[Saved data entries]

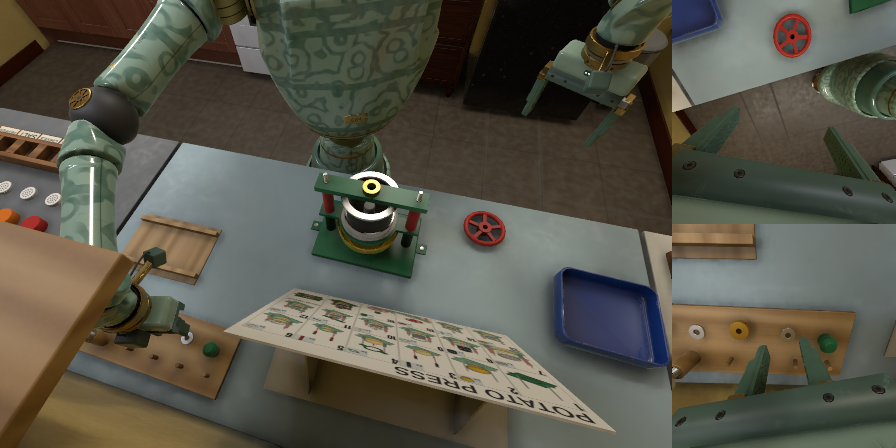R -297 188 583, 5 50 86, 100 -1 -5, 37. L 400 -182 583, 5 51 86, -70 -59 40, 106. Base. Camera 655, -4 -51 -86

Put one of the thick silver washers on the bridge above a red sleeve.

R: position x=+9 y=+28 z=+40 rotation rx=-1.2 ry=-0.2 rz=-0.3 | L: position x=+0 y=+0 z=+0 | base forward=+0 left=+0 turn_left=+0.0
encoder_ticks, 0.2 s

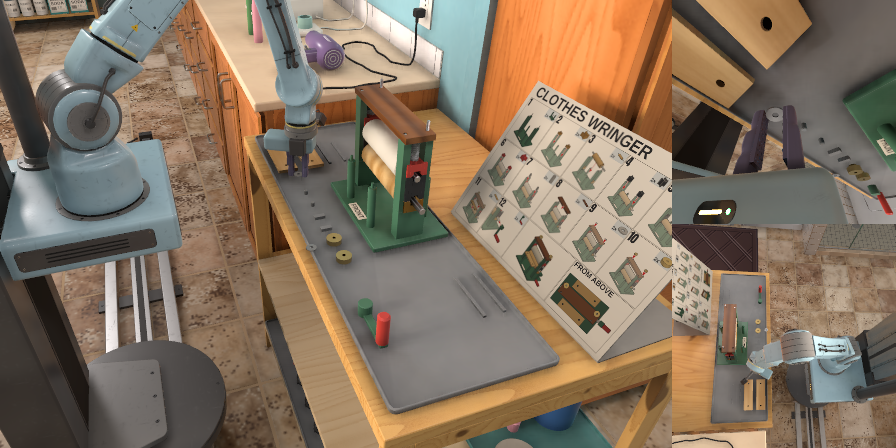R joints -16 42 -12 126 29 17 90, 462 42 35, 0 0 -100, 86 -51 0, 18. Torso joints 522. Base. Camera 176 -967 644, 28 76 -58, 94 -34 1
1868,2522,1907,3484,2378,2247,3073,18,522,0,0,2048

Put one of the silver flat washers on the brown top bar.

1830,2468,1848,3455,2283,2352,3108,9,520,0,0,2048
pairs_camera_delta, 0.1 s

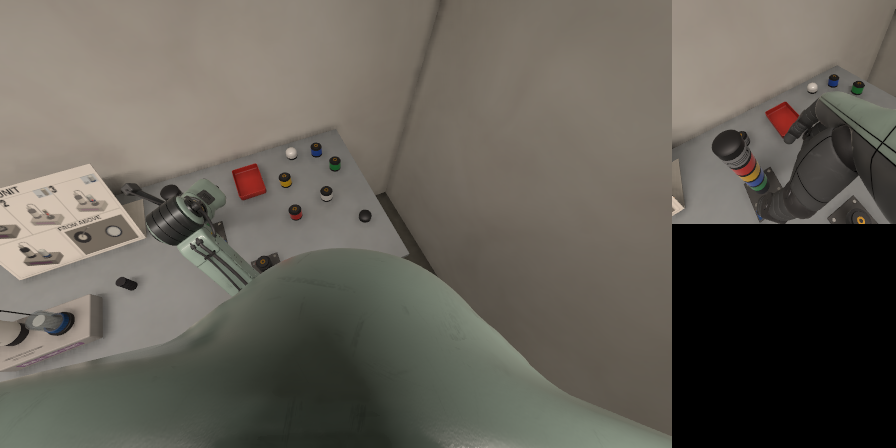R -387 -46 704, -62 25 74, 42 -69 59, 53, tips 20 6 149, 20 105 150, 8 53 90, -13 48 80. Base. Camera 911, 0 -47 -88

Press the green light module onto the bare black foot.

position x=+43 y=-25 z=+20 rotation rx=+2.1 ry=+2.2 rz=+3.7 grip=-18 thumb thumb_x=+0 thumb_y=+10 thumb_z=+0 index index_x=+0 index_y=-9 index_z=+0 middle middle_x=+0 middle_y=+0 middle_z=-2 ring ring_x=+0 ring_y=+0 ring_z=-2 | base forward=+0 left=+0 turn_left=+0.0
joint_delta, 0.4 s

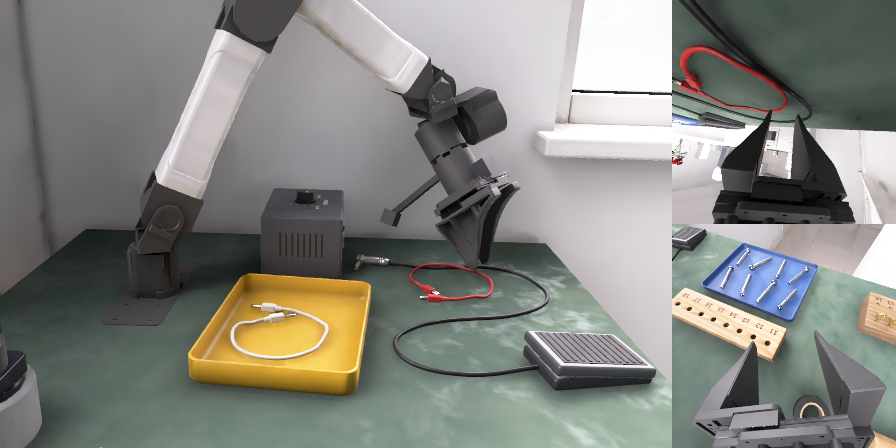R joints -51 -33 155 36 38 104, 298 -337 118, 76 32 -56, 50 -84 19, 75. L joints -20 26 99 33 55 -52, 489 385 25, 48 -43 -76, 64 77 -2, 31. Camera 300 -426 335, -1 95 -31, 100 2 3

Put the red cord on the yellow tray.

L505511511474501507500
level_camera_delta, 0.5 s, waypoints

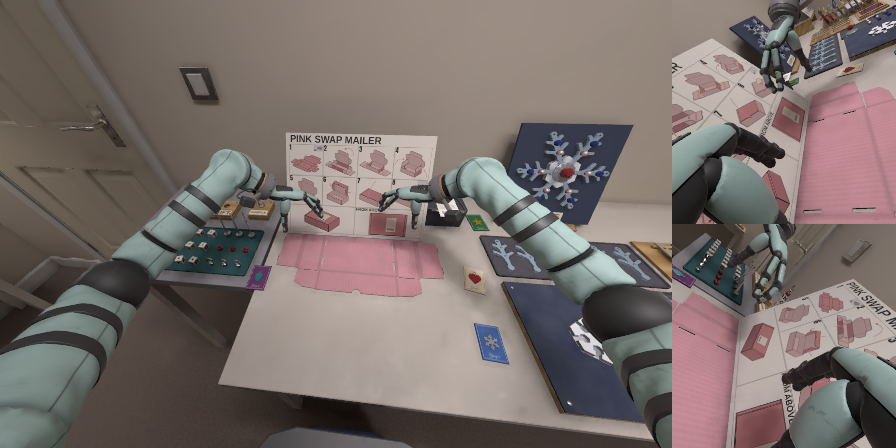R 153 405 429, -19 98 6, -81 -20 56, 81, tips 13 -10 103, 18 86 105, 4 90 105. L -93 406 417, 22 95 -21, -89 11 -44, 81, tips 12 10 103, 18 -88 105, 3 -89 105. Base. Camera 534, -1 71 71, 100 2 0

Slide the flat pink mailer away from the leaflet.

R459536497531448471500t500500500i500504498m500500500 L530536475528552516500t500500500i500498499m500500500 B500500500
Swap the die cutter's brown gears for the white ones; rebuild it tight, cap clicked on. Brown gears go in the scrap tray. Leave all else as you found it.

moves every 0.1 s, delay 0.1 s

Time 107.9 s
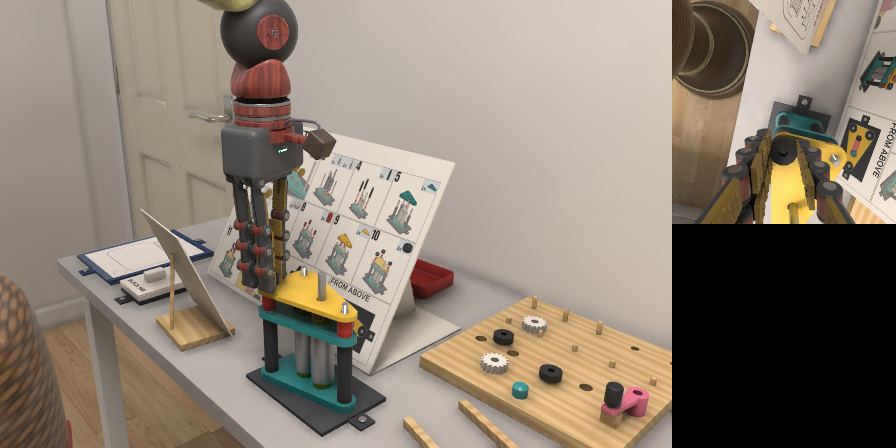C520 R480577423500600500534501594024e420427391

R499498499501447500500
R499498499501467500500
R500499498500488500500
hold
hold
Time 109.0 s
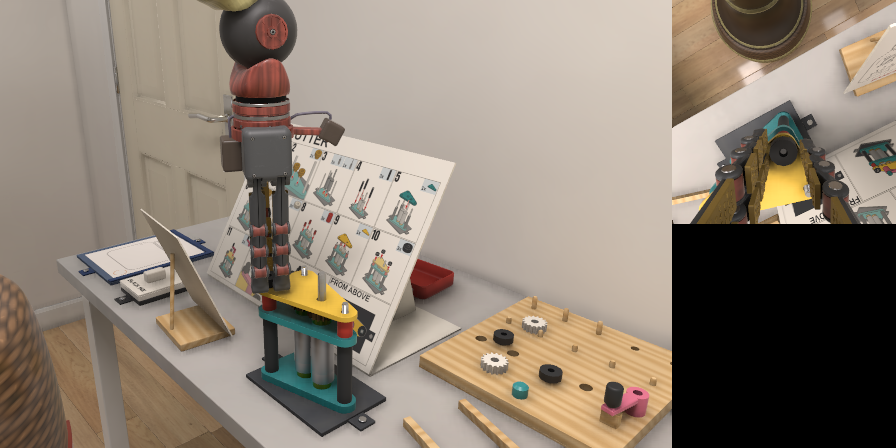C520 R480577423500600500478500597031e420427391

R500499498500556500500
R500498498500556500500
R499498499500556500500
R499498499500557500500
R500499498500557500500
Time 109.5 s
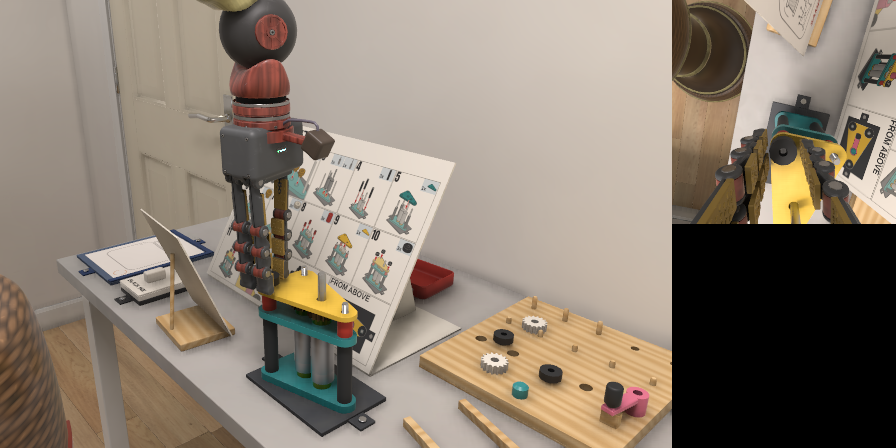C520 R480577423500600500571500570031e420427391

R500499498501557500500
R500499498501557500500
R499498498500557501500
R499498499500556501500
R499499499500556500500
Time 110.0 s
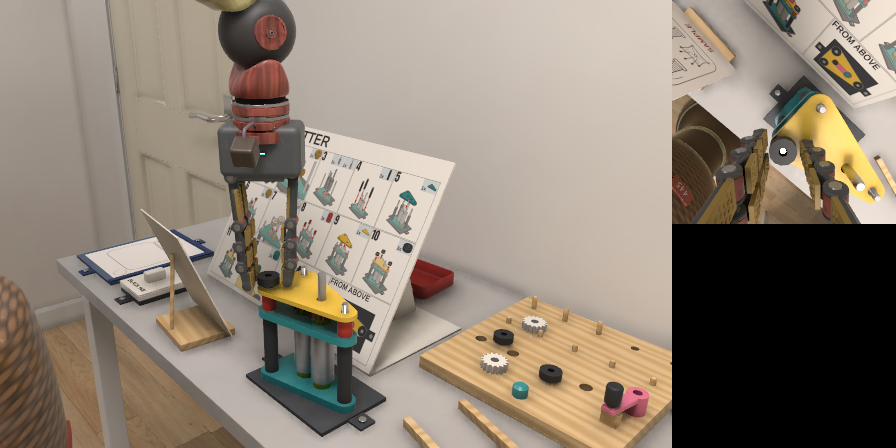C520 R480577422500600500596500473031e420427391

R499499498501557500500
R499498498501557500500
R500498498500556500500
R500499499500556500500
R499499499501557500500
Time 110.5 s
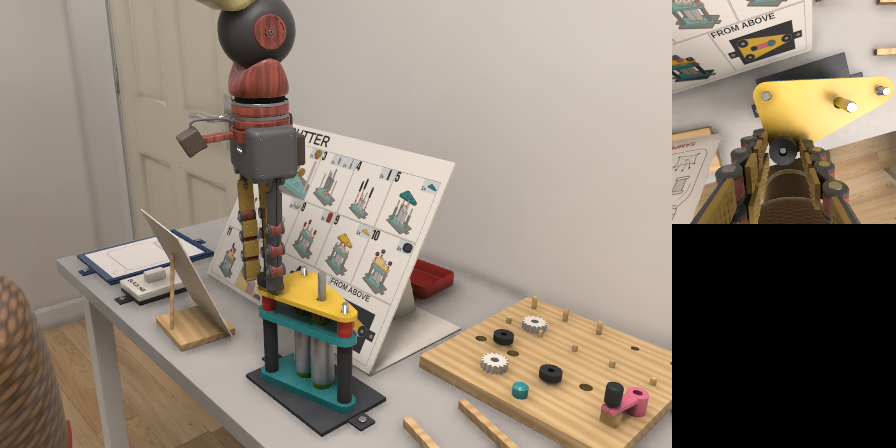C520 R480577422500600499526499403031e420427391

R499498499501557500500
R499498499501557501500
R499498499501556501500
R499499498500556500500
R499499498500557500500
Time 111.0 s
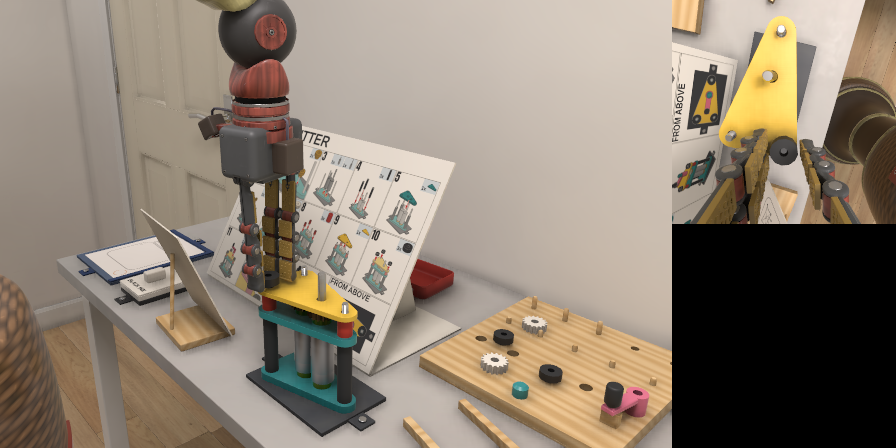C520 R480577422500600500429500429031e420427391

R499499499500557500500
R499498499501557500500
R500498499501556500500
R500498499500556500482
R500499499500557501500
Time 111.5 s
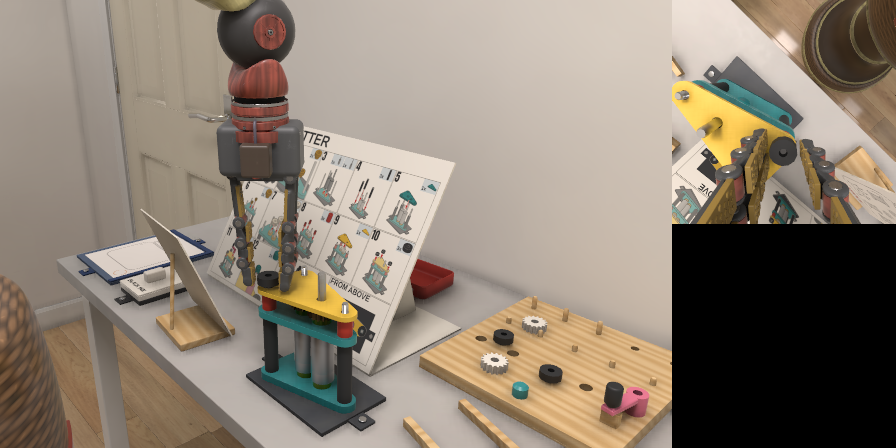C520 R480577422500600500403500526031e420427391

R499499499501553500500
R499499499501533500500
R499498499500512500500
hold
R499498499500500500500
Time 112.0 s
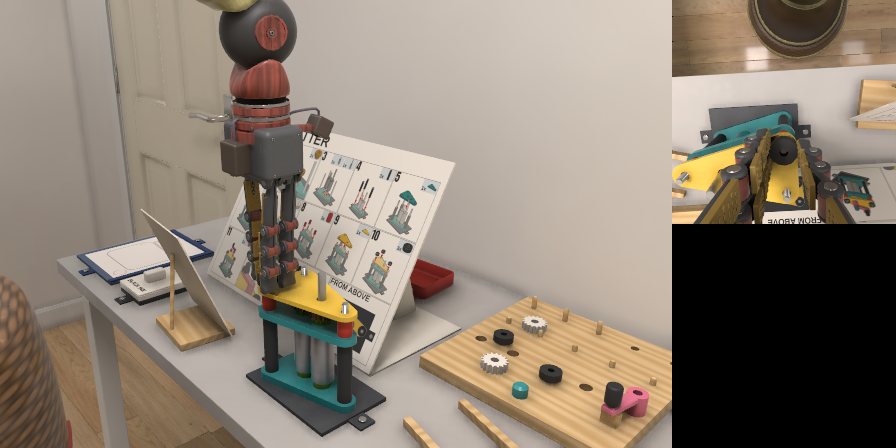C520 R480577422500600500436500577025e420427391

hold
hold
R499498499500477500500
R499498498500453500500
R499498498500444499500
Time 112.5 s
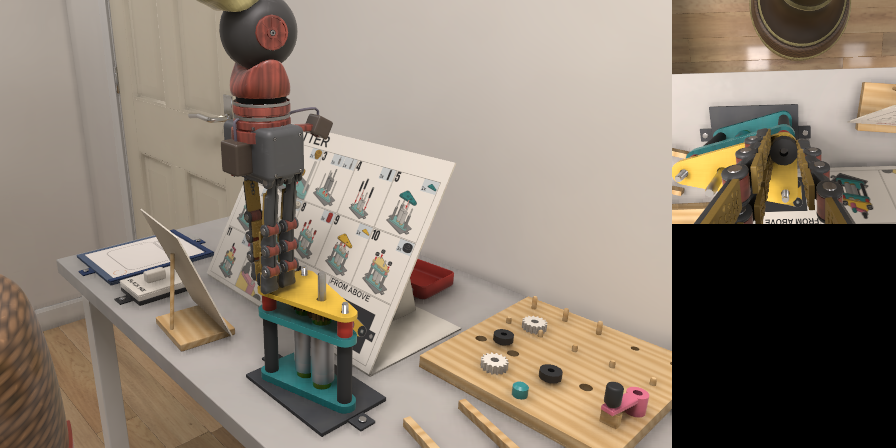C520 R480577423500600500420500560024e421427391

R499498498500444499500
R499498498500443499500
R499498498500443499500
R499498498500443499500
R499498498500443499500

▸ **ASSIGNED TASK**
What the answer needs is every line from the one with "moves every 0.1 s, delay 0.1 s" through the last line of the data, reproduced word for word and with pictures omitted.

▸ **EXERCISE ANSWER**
moves every 0.1 s, delay 0.1 s

Time 107.9 s
C520 R480577423500600500534501594024e420427391

R499498499501447500500
R499498499501467500500
R500499498500488500500
hold
hold
Time 109.0 s
C520 R480577423500600500478500597031e420427391

R500499498500556500500
R500498498500556500500
R499498499500556500500
R499498499500557500500
R500499498500557500500
Time 109.5 s
C520 R480577423500600500571500570031e420427391

R500499498501557500500
R500499498501557500500
R499498498500557501500
R499498499500556501500
R499499499500556500500
Time 110.0 s
C520 R480577422500600500596500473031e420427391

R499499498501557500500
R499498498501557500500
R500498498500556500500
R500499499500556500500
R499499499501557500500
Time 110.5 s
C520 R480577422500600499526499403031e420427391

R499498499501557500500
R499498499501557501500
R499498499501556501500
R499499498500556500500
R499499498500557500500
Time 111.0 s
C520 R480577422500600500429500429031e420427391

R499499499500557500500
R499498499501557500500
R500498499501556500500
R500498499500556500482
R500499499500557501500
Time 111.5 s
C520 R480577422500600500403500526031e420427391

R499499499501553500500
R499499499501533500500
R499498499500512500500
hold
R499498499500500500500
Time 112.0 s
C520 R480577422500600500436500577025e420427391

hold
hold
R499498499500477500500
R499498498500453500500
R499498498500444499500
Time 112.5 s
C520 R480577423500600500420500560024e421427391

R499498498500444499500
R499498498500443499500
R499498498500443499500
R499498498500443499500
R499498498500443499500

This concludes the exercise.